Поскольку армейского опыта у меня не было, командовать приходилось в стиле Надода Красноглазого, что очень нравилось ашкерам. Чтобы заставить босоногое воинство подняться и построиться утром, требовалось произнести речь, по эмоциональному накалу сравнимую с той, что произносил Наполеон у подножия пирамид. Так же трудно было уложить их после отбоя. Они называли меня «Гумилех» – уж не знаю, что это означало по-амхарски.

Что хорошо – так это трепетное отношение ашкеров к оружию. Не то что пятнышка ржавчины или грязи – лишней пылинки не было на затворе. Зато ложа и приклады винтовок украшали такие прихотливые орнаменты и узоры, что я дал себе слово хоть одну да увезти в Петербург. Слова я этого не сдержал, но лишь потому, что обстоятельства оказались сильнее меня.

На седьмой день начались трехъярусные леса. Кроны смыкались над дорогой, и зачастую мы часами не видели неба. Кровососущие твари без числа и названия, которые на открытых пространствах не чувствовали себя столь вольготно, как здесь, бесчинствовали и ночью, и днем. Больше всего страдали лошади.

Народ в здешних селениях был неприветлив и дерзок; иногда из-за тощей свиньи, за которую мы готовы были заплатить полновесными талари, начиналась настоящая драка. Часто поминался какой-то Баркан-барман…

Наряду с командирскими мне пришлось исполнять и лекарские обязанности, поскольку нанятый столичный медикус на поверку оказался всего лишь опальным придворным отравителем. Для вящей пользы его следовало заслать в глубокий тыл противника, ежели бы только знать, где этот тыл находится. А в здешней глуши даже сын судового врача мог прослыть Авиценной…

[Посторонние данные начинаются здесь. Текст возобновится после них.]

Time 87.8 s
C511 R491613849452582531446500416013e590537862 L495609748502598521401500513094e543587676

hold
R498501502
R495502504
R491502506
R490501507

Старый Хайле поначалу недоверчиво присматривался ко мне, но когда понял, что я смирил свои первопроходческие амбиции и не собираюсь основывать собственное царство, стал ежевечерне держать со мной совет.

Баркан-барман, упоминавшийся в туземных разговорах, якобы умел подчинять себе змей и крокодилов. С точки зрения позитивистской науки это было суеверием. Но Хайле, скептически относившийся ко всему на свете, здесь со всей серьезностью призывал меня не пренебрегать этими сведениями, говоря, что Каверич (имелся в виду Александр Ксаверьевич Булатович) не пренебрегал, отчего и был победоносен.

На десятый день мы вышли к реке, и тут произошла первая стычка.

Собстенно, неприятеля мы не увидели. На наш авангард, пересекавший обширную поляну, вдруг посыпались стрелы. Ашкеры дали наугад залп, и супротивник убрался, унося раненого (это поняли по частым каплям крови). С нашей стороны раненых было трое, но все легко.

Однако с этого момента покоя нам уже не стало.

Хайле в свойственной губернаторам манере предложил сжигать деревни, возле которых происходили нападения. Но я, памятуя печальный опыт Великой Армии на старой Смоленской дороге, категорически возражал.

Мы разбили укрепленный лагерь на холме в виду реки. Каждый день маленькие группы лазутчиков переправлялись в лодках на ту сторону, приводя пленных амхарцев и сидамо, афаров и беджа. Мятеж явно не носил племенного характера и держался, похоже, странным авторитетом белого повелителя крокодилов. Насколько я помню, этих тварей не дрессировали даже у Гагенбека.